The wax child looks on as Christenze is haunted by rumour, it hears what the people whisper. It sees how, in the candlelight, she gazes with love at her friends, and hears the things they say in the shadows. It knows pine forest, misty fjord and the crackle of the burning pyre. It observes the violence in men’s eyes and the cruelty of their laws. In time, it begins to understand that once a suspicion of witchcraft has taken hold, it can prove impossible to shake.
Based on an infamous 17th-century Danish witch trial, The Wax Child is a mesmerising, frightening vision of a time when witches and magic were as real to the human mind as soil and seawater.
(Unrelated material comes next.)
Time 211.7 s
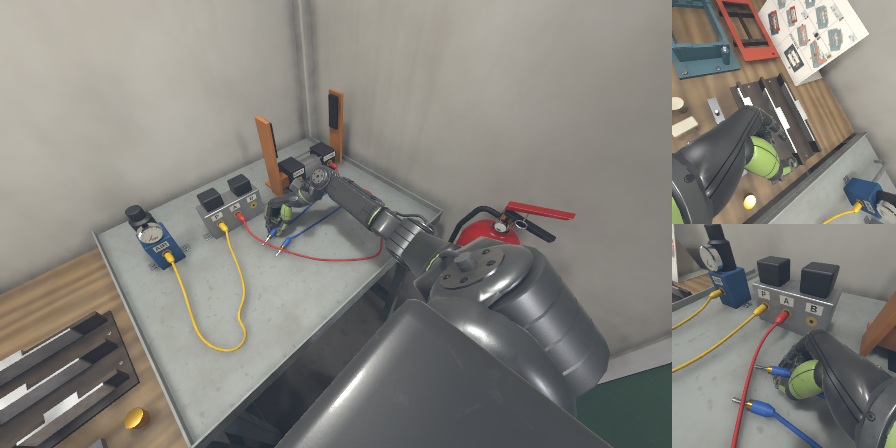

It was longlisted for the International Booker Prize 2026.
Martin Aitken
Set during the witch trials of 17th-century Denmark, this haunting, gripping and singular novel – viewed largely from the perspective of a wax doll – cast a spell on us
The International Booker Prize 2026 judges
What the judges said
‘Set during the witch trials of 17th-century Denmark, this unforgettable novel by Olga Ravn is compulsively readable yet anything but biddable – shadowy lives are revealed in shadowy prose, largely from the perspective of an object, a wax doll belonging to a group of women who exploit magic as a means of survival. Martin Aitken has leant his pitch-perfect ear to the period language and poetry of the Danish original. Every word in The Wax Child feels spontaneous, every scene alive, as if Ravn and Aitken had lived and breathed its mysterious atmospheres in order to deliver them to us. It is hardly an exaggeration to say that this haunting, gripping and singular historical novel cast a spell on us.’
What the critics said
Aida Edemariam, Guardian
‘…an intensely poetic portrait of everyday sorcery and female solidarity… The Wax Child is richly evocative, beautiful, creepy and visceral’
Catherine Taylor, Financial Times
‘Ravn’s prose is microscopically alive with historical detail, exquisitely translated by Martin Aitken.’